Bedeutsame Wandmalereien
Schummriges Zwielicht empfängt den Besucher der Kirche St. Martin beim Eintreten. Haben sich die Augen einmal an die Lichtverhältnisse gewöhnt, fallen die drei vollständig bemalten Kirchenwände auf.
Die Wandmalereien von St. Martin sind in einem schlechten Zustand. Aus der Zeit zwischen 1300 und 1600 stammend, sind sie heute verblichen, übermalt und zum Teil zerstört. Dabei sind sie von grosser Bedeutung. Sie sind das früheste und vollständigste Beispiel in der Innerschweiz für die Ausmalung eines mittelalterlichen Kirchenraums.
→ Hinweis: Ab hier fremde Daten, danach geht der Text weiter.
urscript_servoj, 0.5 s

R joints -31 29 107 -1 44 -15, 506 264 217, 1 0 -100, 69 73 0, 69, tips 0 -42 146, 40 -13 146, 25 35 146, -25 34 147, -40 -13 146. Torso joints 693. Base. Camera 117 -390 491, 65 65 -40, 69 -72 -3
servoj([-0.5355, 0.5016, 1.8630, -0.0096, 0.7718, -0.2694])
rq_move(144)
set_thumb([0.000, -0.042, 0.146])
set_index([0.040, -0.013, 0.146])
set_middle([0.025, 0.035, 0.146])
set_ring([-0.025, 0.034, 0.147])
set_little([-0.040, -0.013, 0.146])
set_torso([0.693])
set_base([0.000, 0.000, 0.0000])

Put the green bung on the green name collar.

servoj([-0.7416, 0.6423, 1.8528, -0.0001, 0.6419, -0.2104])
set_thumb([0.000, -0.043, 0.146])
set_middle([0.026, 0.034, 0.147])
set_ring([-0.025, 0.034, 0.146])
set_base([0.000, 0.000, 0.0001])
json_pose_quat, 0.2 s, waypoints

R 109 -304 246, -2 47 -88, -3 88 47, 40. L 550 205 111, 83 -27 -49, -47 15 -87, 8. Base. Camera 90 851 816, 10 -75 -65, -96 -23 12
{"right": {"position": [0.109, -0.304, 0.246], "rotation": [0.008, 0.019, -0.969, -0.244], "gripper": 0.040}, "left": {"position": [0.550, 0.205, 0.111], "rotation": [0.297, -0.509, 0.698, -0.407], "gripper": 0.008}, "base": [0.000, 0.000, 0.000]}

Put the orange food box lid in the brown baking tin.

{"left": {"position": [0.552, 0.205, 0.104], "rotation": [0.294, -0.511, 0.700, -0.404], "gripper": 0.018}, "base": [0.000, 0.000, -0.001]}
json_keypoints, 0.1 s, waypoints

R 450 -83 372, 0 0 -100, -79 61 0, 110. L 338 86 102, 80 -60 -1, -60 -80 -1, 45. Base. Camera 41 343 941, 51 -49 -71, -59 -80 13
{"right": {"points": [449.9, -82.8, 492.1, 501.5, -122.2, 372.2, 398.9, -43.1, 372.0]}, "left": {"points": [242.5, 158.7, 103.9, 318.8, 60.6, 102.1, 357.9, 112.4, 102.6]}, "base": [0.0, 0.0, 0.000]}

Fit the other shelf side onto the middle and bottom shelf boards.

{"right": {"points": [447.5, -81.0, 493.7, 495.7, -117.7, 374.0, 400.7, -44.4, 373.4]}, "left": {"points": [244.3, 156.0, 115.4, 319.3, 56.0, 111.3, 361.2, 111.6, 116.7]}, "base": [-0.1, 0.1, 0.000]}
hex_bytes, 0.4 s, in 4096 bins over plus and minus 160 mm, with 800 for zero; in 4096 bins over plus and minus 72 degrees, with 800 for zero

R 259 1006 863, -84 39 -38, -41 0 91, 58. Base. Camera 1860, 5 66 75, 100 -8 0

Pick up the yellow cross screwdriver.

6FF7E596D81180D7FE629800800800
Die Wandmalereien erfüllen weniger den Sinn einer Armenbibel, die dem leseunkundigen Kirchengänger die Heilsgeschichte vor Augen führt. Ihr Thema sind vielmehr die vier letzten Dinge, wie sie in der Vorstellung von Gläubigen vorkommen: der Tod als Schnitter, das Gericht in der Figur des Heiligen Michael mit der Seelenwaage, der Himmel mit Christus und Maria sowie die Hölle, in der die Verdammten Qualen erleiden.
Drei Wandmalereien sind besonders imposant und stechen hervor:
- Der Heilige Christophorus, überlebensgross an der Nordwand dargestellt, verkörpert Hoffnung und Schutz vor dem Höllenschicksal. Sein Anblick sollte den Betrachter vor dem jähen, unvorbereiteten Tod bewahren – ein Tod, den die Menschen im Mittelalter im Gegensatz zum «wohlvorbereiteten Tod» fürchteten.
- An der Südwand begegnen drei lebende Edelleute drei Toten. Ein klassisches «Memento mori»: Die Toten erinnern die Edelleute an die Vergänglichkeit des Lebens und mahnen, ihren ausschweifenden Lebenswandel zu überdenken. Die Legende der drei Lebenden und drei Toten breitete sich ab 1250 von Frankreich über Westeuropa aus. Die Darstellung auf Kirchbühl gehört zu den frühesten monumentalen Darstellungen dieses Themas ausserhalb Frankreichs.
Stilistisch gehören die Wandmalereien der sogenannten Manesse-Zeit der berühmten Heidelberger Liederhandschrift an. Vergleichbar mit den Wandmalereien sind die leicht jüngeren Wandmalereien in Büron LU, die trotz besser erhaltener Farbigkeit nur ein Bruchstück darstellen, sowie das Fragment einer Christophorus-Darstellung im Kreuzgang des Luzerner Franziskaner-Klosters.
Quelle: Bergmann Uta. Kirchbühl bei Sempach. Schweizerischer Kunstführer, 2021.